Are air conditioning fees for renters the new normal?
Malone Mullin | CBC News | Posted: August 1, 2017 10:34 PM | Last Updated: August 2, 2017
The extra charges are causing tenants to break a sweat — and one advocate says the practice is often illegal
Patricia Steward has lived in her East York apartment for 49 years. She's never had to pay extra to her landlord for the right to use her air conditioner, perched in her window for almost three decades.
So it was a shock when she found a letter from her new landlord demanding that she fork over $150 — or remove her unit immediately.
"I've had an air conditioner for at least 25 or 30 years living here," she said. "That's what confused me. Why were they asking when I'd had permission from a prior owner to put it in?"
An indignant Steward says she went straight to the management office to explain that the letter didn't apply to her, but was met with assurance from management that it did.
Steward took issue with the fee, but also with the language of the letter itself. "It's done in a very threatening way. I'm 76 and we have an awful lot of senior citizens in here who would be intimidated by such a letter."

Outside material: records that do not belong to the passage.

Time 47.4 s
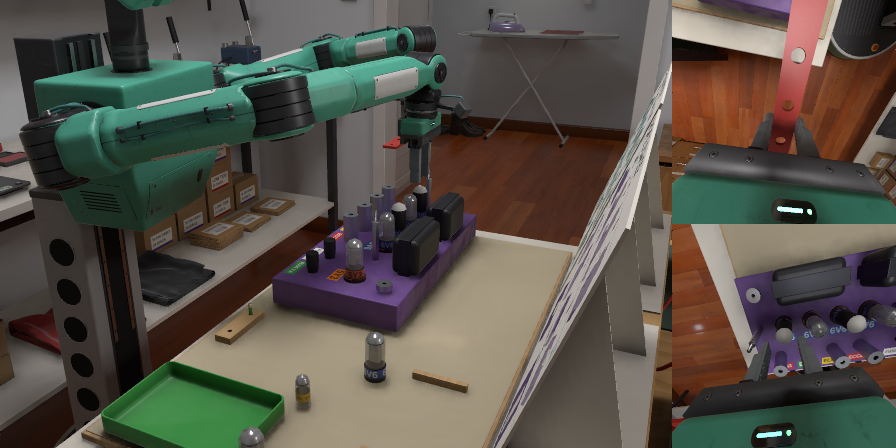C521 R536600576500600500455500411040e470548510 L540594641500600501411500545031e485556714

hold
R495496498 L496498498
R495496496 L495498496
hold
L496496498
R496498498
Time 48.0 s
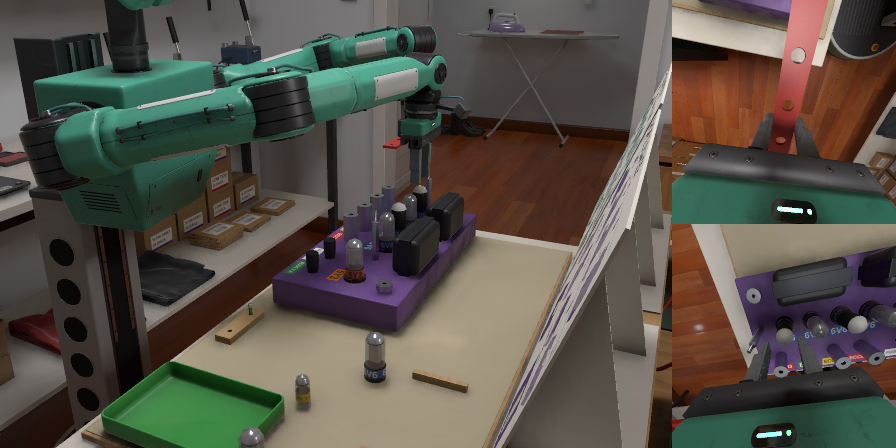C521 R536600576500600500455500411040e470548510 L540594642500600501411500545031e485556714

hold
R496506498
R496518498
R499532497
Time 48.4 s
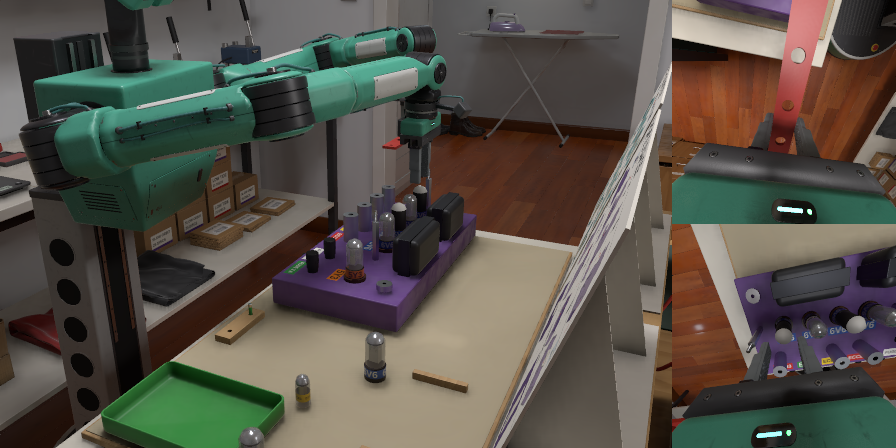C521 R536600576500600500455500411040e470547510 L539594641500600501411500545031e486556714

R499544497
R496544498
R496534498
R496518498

Geordie Dent, executive director of the Federation of Metro Tenants' Associations, isn't surprised to hear Steward's story.
"This is something we deal with every year," said Dent. "There are literally tens of thousands of tenants getting these notices this summer, and a lot of them are going to be illegal."

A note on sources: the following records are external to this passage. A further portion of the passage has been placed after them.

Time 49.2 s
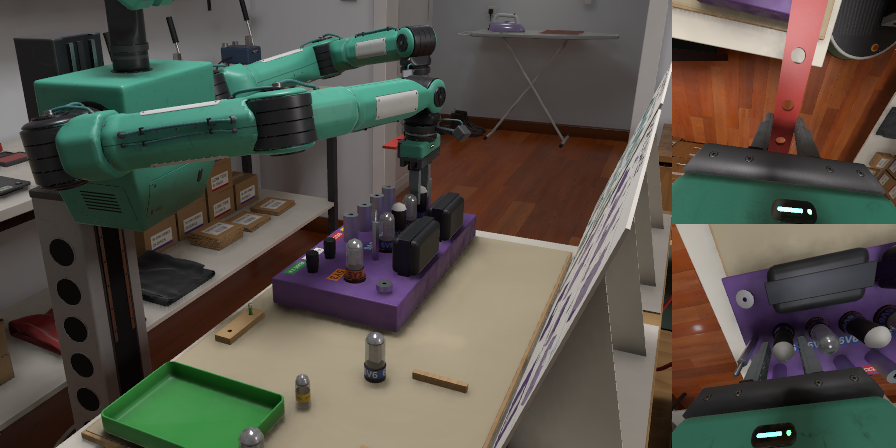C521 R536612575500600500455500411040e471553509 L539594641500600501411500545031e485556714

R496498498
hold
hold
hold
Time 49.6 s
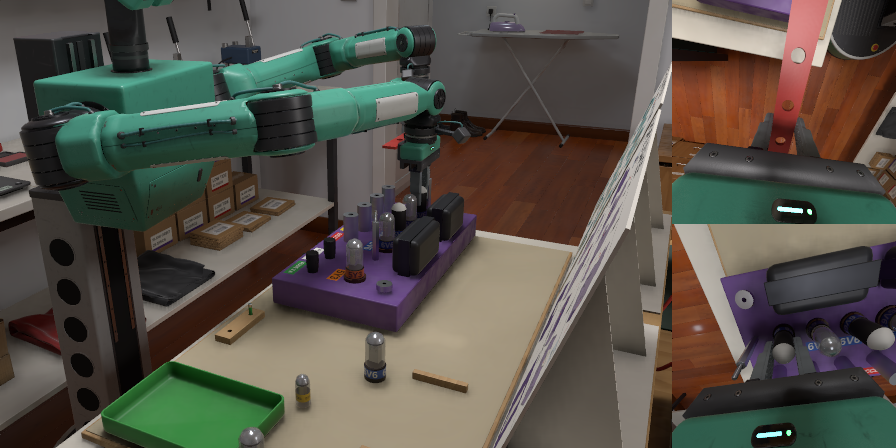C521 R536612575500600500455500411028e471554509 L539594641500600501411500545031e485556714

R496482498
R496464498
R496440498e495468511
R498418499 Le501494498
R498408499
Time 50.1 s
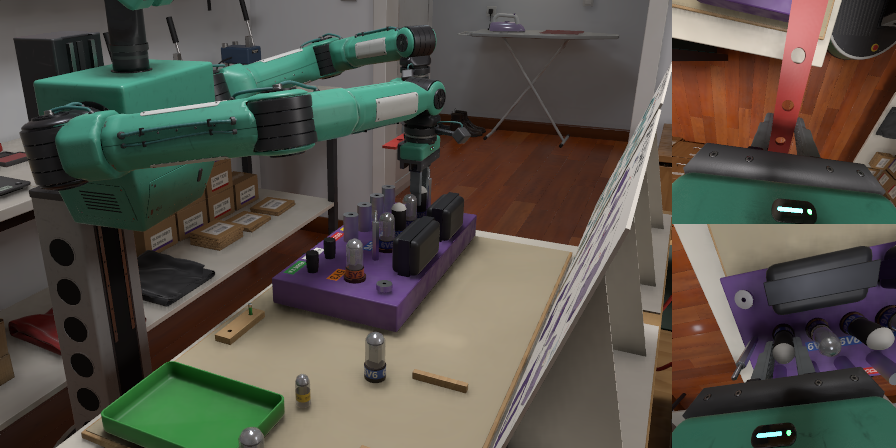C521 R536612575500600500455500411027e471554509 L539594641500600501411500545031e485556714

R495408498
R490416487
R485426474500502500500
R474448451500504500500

Dent suggested the fees have a serious impact on tenants.
"In our opinion, it's one of the great illegal wealth transfers that happen in the city every year, from people who don't make a lot of money to millionaires and billionaires that are gouging them for illegal fees."
Dent clarifies that sometimes, landlords do have the right to ask. For instance, a landlord can charge a new tenant for extra electricity with a formula they use to estimate the added hydro costs of air conditioning.
"Those charges are allowed, and people are going to have to pay them if they've agreed to pay them in their lease," Dent said.
'You can say no'
But Dent says he often sees generic, sometimes sternly-written letters sent to entire buildings of tenants who had electricity included in their rent previously.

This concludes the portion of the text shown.